Figuring out whether a NYC lot is worth developing usually means a broker opening six tabs: GeoSearch to resolve the address, PLUTO for the lot's zoning and dimensions, ACRIS for what nearby properties actually sold for, the Zoning Resolution to decode what any of it means — then a spreadsheet to tie it together. It's an afternoon of work, and it's the same afternoon every single time.

I built the CRE Intelligence Platform to collapse that into one query. You type an address; about four seconds later you get a source-cited feasibility report with a buildable massing model and a pro forma you can actually adjust.

The latency problem came first

The naive version of this is a chain: resolve the address, then fetch the lot, then pull the comps, then ask the model. Done sequentially against three separate city APIs, you're staring at a spinner for fifteen-plus seconds — and on Vercel's serverless timeouts, sometimes you're staring at an error instead.

So the pipeline fans out instead of queuing up. Once GeoSearch hands back a BBL (the borough-block-lot ID), the PLUTO lookup and the ACRIS deed-sales query fire in parallel with asyncio.gather, and the zoning context comes from a small RAG index rather than a live call. By the time the data is assembled, it's one compiled record — which means one Claude turn, not a multi-step agent loop. That single-turn decision is most of where the four seconds comes from.
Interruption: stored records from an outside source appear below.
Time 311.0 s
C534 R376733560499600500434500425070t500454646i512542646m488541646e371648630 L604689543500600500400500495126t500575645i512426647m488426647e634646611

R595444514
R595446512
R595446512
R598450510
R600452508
# resolve once, then fetch everything that doesn't depend on each other together
bbl = await geosearch(address)
lot, comps = await asyncio.gather(
    pluto_lookup(bbl),
    acris_deed_sales(bbl, radius_m=400),
)
zoning = zoning_rag.retrieve(lot.zoning_district)
report = await claude.evaluate(lot=lot, comps=comps, zoning=zoning)

Skipping WebGL on purpose

The buildable-massing visualizer — the little 3D block that scales with footprint and allowable stories — is pure CSS 3D transforms. No Three.js, no WebGL context. For a shape this simple it's the right call: the bundle stays tiny, it renders instantly on a phone, and there's nothing to crash. Reaching for a 3D engine here would've been resume-driven development.

What I'd tell the next person building this

Two things held up. First, in a serverless world, parallelizing your external calls isn't an optimization — it's the difference between shipping and timing out. Second, handing the model raw, compiled context and asking for one grounded judgment beats an elaborate agent that makes ten round-trips to arrive at the same answer more slowly. The agent framing is seductive; the single faithful turn is usually what the user actually wants.